@anthro brings up a number of good points. I generally try to ask how such issues will be overcome, instead of stating that they are flaws in the design and that the fundamental concepts must be scrapped, but that is just me. We should discuss the questions, whether or not his apparent lack of social graces are intentional.
In my conversations with the Maidsafe team, it has been clear that these issues have been well considered. There is no public code yet released for ranking or consensus chains, so there are not currently definitive answers to these questions. I personally have faith that these issues will be solved by the team. This is based on the innovative and elegant solutions that exist in the current code base as well as the well reasoned arguments provided by the team. The combined concepts of encrypted deduplication and security through immutability are beautiful, IMHO. While there are issues to be solved, I don’t see any intractable problems with the design.
As others have said, this project is very different from Bitcoin. Bitcoin is surprising in it’s elegance and simplicity. The blockchain can be explained in nine pages. I can read the whitepaper and come out with some level of confidence that it is a viable solution. I don’t think you will catch anyone saying that safecoin is simple or easy to understand. There is true innovation and genius in the maidsafe design, but it personally took me a month to get my head around it.
Here is my cocktail party explanation of the concept of consensus:
Every coin has a record stored on the network with a coin ID and an owner.
Within the network, there are a set of nodes randomly chosen to act as the manager of a given coin. A group is currently 4 nodes.
When nodes enter or exit the network, churn events are generated. These churn events will periodically change which nodes make up the management group for any given coin.
There are a set of rules that define how a coin record can be changed (for instance, the current owner must sign a request to transfer ownership).
The management group is responsible for maintaining the current state of the coin and for validating any change requests. 3 of the 4 members of the group must sign off on any change for it to be valid. Similarly, when you request the current state of the coin, you must get an answer from 3 of the 4 managers for the response to be valid.
Now, 3 out of 4 nodes is not secure enough for a currency, so this is where the chain comes in. Each of the 4 manager nodes has a manager group of its own. All actions and responses of the coin manager group are monitored by the node managers. In the same way as with coins, any action must be signed off on by 3 out of the 4 members of the manager’s management group for it to be valid. This management of manager nodes concept can be continued to chain as many management groups as is required together. In this way, the designers can choose how many nodes must be included in any decision to reach consensus. This is in contrast to a blockchain based system where every node in the network must validate every transaction ever recorded in the chain.
This description naturally brings up a number of questions, a couple of them being:
How are nodes randomly chosen to form a group.
How is communication to/from/between groups and members done.
How does one verify which nodes are required for consensus on a given coin, and how do you verify all the nodes agree.
What level of security does each level of group chaining provide.
etc.
These are discussed elsewhere (mostly on the google group). I will touch on the Sybil attack though. The below is my understanding of the plans. Again, there is not yet any code to back any of these statements:
There is no absolute defence against Sybil attacks. Bitcoin doesn’t provide one either, the 51% attack is a Sybil attack. The goal is to make the attack so expensive to perform that it is not feasible. The size of the network is the main determinator on how expensive a Sybil attack becomes; the larger the network, the less likely of a successful attack.
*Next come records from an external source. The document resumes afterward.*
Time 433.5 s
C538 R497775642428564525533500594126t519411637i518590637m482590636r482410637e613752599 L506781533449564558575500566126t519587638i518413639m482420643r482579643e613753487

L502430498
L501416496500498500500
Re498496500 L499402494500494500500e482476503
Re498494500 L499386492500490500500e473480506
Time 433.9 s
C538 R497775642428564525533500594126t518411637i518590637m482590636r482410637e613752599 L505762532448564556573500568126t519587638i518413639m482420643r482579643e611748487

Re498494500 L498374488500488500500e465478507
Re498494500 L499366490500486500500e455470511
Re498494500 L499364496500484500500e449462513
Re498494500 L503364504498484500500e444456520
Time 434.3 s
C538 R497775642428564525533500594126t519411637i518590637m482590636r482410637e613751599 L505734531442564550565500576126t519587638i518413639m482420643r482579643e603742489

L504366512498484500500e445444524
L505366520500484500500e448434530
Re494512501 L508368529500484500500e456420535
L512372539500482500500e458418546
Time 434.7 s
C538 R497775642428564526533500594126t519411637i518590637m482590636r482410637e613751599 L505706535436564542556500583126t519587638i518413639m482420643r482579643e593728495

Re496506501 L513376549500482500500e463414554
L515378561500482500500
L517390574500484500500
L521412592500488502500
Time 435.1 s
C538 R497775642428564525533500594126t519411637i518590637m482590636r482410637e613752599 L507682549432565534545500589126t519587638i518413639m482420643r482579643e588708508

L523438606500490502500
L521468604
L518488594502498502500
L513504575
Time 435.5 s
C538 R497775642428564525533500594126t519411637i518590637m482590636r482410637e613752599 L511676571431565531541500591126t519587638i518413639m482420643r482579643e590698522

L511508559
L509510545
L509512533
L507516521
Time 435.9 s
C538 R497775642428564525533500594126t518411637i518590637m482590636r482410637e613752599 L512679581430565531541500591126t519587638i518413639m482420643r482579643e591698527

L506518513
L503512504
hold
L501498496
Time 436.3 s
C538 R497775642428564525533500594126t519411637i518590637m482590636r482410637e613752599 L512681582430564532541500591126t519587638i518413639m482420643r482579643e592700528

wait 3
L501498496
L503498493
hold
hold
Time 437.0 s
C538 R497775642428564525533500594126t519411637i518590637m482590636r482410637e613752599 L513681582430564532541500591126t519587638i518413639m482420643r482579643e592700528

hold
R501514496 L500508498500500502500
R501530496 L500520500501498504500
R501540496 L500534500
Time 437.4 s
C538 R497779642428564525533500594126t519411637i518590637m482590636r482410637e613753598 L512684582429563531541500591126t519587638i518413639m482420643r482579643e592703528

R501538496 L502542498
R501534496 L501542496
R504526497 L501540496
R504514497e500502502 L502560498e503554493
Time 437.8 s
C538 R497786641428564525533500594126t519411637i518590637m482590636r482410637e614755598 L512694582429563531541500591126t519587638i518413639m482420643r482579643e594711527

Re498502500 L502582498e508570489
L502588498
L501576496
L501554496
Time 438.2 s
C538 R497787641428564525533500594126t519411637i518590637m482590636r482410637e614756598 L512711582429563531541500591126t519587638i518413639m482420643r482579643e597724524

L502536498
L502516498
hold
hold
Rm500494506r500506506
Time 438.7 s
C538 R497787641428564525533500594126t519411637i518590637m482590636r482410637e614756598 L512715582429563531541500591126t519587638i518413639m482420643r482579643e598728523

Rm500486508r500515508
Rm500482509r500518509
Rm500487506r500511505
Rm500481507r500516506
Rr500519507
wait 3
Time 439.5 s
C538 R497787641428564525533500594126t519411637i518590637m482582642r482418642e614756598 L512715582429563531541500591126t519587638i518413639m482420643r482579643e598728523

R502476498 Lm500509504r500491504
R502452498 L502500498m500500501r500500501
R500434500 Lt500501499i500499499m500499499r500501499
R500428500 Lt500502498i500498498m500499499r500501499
The first line of defense is the fact that a node is expensive to run. A node must provide an amount of storage space and it must respond to requests in a timely manner. The number of coins a node may be responsible for is directly related to the resources it provides to the network. If an attacking node does not participate productively in the network, it will be pushed to the outskirts of the network, increasingly ignored by the other nodes.
The next line of defense is the ranking system. In order to increase and maintain rank, a node must continue to expend increasing amounts of storage space and bandwidth. There is also a natural limit to the speed at which a node may acquire the higher ranks. A malicious node may need to spend weeks working as a productive member of the network before it has a high enough reputation to participate in the attack. The exact parameters have not been set, but consensus groups will likely be made up of nodes with varying rank, which will drastically increase the complexity require to successfully implement an attack.
Finally, it is not possible for an attacker to flood the network with a large number of fake nodes, all of them validating the rank of each other.
First off, the rank of a node is maintained through consensus (in the same manner as coin consensus). Synthesized fake rank then becomes a chicken and egg problem. The attacker can only set his nodes’ rank once he gains enough rank to be responsible for managing rank.
The best an attacker could do is create a self contained evil network, parallel to the real one. When the network is first initialized, this is protected against through centralization, but the centralization requirement fades over time. Let us consider a mature network that is several years old and has hundreds of thousands of nodes.
Nodes join the network and discover other nodes within the network based on known nodes it has communicated with in the past.
A mature network forms a graph of inter-related nodes (much like the reputation graph in a community of people). This effectively limits the evil network to a MITM type attack, which would be very challenging to perform due to the nature of the routing layer (I can go into more detail on this if you need).